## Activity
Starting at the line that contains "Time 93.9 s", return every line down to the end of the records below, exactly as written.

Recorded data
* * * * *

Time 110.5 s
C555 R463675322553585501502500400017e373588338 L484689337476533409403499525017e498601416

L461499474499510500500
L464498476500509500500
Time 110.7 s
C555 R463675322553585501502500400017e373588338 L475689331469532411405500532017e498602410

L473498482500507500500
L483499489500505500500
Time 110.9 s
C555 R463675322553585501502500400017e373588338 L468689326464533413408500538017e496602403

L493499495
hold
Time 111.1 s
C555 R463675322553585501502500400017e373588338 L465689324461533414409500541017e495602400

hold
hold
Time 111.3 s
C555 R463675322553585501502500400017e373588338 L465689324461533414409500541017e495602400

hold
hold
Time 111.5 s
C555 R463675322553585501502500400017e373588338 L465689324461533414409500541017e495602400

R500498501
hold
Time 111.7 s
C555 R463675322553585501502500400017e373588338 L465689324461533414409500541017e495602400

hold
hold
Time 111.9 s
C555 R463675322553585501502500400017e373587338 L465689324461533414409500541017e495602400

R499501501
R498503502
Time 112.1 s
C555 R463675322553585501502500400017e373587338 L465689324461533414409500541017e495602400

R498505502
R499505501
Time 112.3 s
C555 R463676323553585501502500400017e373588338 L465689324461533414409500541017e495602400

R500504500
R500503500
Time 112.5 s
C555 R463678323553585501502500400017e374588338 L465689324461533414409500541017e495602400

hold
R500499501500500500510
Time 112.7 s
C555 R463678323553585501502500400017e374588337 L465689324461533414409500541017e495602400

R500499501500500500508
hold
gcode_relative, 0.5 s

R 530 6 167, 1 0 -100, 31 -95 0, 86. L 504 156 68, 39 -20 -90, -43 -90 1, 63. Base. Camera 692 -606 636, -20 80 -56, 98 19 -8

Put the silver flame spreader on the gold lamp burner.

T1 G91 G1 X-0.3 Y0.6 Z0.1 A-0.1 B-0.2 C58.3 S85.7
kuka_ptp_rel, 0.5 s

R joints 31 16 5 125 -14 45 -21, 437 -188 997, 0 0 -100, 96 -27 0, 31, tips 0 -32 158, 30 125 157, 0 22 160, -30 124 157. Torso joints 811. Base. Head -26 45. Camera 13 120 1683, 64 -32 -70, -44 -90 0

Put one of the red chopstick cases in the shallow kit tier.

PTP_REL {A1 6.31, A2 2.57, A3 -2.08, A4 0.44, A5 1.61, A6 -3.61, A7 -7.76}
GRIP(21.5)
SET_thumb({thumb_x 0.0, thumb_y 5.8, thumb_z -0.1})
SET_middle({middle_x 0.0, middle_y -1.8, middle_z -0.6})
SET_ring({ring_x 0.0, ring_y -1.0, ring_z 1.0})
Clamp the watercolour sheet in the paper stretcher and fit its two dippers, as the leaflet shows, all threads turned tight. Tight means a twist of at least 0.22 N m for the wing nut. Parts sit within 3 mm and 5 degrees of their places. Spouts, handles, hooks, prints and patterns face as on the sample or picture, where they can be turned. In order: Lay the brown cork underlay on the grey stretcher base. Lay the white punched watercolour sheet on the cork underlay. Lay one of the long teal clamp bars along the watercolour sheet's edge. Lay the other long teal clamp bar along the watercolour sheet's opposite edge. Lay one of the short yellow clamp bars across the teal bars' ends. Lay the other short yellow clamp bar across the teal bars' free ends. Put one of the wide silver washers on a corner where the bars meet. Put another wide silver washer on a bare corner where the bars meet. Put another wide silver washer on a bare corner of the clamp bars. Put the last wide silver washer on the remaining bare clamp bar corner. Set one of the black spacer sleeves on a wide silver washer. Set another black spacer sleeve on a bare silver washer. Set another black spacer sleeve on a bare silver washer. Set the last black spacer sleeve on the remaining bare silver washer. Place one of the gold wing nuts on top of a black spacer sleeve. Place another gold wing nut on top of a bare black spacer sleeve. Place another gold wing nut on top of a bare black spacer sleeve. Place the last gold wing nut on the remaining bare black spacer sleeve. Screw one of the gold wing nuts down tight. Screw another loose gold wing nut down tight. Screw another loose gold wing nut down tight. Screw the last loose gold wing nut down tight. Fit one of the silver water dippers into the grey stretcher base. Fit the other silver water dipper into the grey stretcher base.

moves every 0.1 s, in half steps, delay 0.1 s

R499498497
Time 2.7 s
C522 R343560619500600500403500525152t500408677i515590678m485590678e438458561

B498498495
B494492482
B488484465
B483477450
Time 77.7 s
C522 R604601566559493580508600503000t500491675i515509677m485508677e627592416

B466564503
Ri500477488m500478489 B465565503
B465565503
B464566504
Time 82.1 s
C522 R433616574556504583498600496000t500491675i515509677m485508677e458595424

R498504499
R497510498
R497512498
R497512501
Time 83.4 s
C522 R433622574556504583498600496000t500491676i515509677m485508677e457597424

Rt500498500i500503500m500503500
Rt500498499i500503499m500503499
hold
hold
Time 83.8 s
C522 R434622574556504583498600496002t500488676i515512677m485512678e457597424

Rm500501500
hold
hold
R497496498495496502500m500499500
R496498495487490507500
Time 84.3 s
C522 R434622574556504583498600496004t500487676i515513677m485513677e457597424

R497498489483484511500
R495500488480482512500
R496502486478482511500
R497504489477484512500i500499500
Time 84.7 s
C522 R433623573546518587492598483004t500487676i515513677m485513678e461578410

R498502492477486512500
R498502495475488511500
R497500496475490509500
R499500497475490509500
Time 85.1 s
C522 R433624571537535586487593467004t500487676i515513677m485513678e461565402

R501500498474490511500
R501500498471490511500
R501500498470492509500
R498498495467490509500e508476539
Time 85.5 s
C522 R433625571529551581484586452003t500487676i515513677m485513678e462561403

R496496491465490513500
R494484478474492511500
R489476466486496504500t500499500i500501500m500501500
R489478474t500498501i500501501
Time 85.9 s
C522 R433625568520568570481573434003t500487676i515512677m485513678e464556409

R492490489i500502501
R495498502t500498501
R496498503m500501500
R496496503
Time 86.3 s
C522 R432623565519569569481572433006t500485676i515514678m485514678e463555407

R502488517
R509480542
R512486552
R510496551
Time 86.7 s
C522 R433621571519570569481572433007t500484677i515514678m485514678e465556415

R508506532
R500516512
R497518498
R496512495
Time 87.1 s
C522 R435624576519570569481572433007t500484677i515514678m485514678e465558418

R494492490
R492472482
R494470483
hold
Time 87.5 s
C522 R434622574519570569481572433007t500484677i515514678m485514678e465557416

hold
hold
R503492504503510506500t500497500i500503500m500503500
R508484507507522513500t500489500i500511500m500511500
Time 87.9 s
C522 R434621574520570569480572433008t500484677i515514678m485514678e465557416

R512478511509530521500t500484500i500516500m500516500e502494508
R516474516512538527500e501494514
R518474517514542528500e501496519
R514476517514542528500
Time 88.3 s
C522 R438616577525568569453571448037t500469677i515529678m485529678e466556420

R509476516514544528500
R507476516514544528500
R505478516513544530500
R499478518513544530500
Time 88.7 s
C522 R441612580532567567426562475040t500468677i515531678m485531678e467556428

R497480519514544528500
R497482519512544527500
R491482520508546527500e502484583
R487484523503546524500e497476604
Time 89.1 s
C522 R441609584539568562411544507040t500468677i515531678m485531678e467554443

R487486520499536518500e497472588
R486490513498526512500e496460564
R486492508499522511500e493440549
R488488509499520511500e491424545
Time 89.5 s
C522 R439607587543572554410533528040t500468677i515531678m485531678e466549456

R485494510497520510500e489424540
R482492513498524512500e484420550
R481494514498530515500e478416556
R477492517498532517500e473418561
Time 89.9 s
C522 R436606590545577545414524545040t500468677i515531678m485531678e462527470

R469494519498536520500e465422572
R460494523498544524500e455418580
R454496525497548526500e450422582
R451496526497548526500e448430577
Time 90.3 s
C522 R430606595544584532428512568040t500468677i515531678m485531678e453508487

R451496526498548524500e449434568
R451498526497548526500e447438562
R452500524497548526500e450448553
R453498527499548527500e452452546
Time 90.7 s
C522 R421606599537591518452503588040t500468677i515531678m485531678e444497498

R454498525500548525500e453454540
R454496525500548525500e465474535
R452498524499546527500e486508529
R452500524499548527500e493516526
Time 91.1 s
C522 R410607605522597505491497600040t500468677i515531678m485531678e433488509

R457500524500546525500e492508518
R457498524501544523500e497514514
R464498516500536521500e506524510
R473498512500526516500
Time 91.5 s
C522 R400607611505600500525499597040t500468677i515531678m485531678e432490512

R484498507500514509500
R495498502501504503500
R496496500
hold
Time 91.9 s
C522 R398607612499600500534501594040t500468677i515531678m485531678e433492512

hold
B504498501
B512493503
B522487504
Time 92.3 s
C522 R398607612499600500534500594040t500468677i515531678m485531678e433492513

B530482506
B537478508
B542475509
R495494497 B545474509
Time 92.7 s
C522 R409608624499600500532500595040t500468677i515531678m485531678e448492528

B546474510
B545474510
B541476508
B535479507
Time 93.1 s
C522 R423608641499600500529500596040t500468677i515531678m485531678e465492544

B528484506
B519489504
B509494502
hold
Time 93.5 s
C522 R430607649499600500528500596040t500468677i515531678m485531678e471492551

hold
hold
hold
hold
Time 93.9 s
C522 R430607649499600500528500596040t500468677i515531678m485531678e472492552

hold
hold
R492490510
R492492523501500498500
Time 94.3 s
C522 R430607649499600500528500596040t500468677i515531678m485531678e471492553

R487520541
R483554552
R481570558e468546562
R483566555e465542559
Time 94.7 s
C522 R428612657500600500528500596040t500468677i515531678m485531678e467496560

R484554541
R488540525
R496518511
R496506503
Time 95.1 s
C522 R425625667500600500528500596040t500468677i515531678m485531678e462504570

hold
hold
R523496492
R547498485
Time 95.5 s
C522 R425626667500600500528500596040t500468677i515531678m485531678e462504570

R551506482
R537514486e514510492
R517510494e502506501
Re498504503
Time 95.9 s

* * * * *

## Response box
Time 93.9 s
C522 R430607649499600500528500596040t500468677i515531678m485531678e472492552

hold
hold
R492490510
R492492523501500498500
Time 94.3 s
C522 R430607649499600500528500596040t500468677i515531678m485531678e471492553

R487520541
R483554552
R481570558e468546562
R483566555e465542559
Time 94.7 s
C522 R428612657500600500528500596040t500468677i515531678m485531678e467496560

R484554541
R488540525
R496518511
R496506503
Time 95.1 s
C522 R425625667500600500528500596040t500468677i515531678m485531678e462504570

hold
hold
R523496492
R547498485
Time 95.5 s
C522 R425626667500600500528500596040t500468677i515531678m485531678e462504570

R551506482
R537514486e514510492
R517510494e502506501
Re498504503
Time 95.9 s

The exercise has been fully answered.